Virtual Replication Appliance
Virtual Replication Appliances are custom, very thin, Linux-based virtual machines with a small footprint and disk – memory and CPU – that have been hardened to limit the number of running services to the bare minimum. By default they run only the Zerto protocols and SSH. All other protocols and services, such as the Cron services and ICMP redirects, are either not installed or are turned off.
Zerto uses different types of network services and was designed to work in conjunction with existing network security elements.
• | Firewall |
Zerto components can be deployed behind standard firewalls.
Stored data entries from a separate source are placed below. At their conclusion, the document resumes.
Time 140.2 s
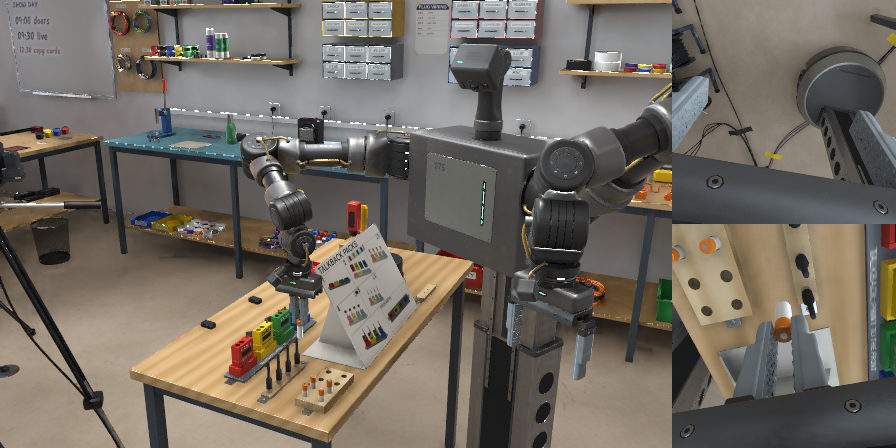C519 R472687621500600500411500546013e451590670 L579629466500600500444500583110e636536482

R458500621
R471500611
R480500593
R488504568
Zerto relies on the Virtual Replication Appliance's IPtables firewall to block ports that are not required by Zerto.
Note: | Zerto does not support NAT (Network Address Translation) firewalls. |
• | SSH |
The Zerto components do not require SSH for remote access and access can be closed via the firewall software, only allowing SSH access from authorized clients. Zerto support can supply a hardened Virtual Replication Appliance that can limit SSH access to the console only.
The Zerto Virtual Manager communicates, as a client, with ESX/ESXi hosts securely via SSH when running Zerto with VMware vSphere 5.x or later.
Managing VRA Authentication
Access to the VRA is possible via SSH. It is also possible to access the VRA via the hypervisor console, after setting a root password.
To set the root password, follow the instructions in KB1594 to connect to the VRA, and use the passwd command.
It is also possible to add trusted SSH keys using standard OpenSSH commands.
Important: Following any changes to the user accounts and SSH settings, wait 10 minutes before restarting or shutting down the VRA, to ensure that these settings are maintained across upgrades.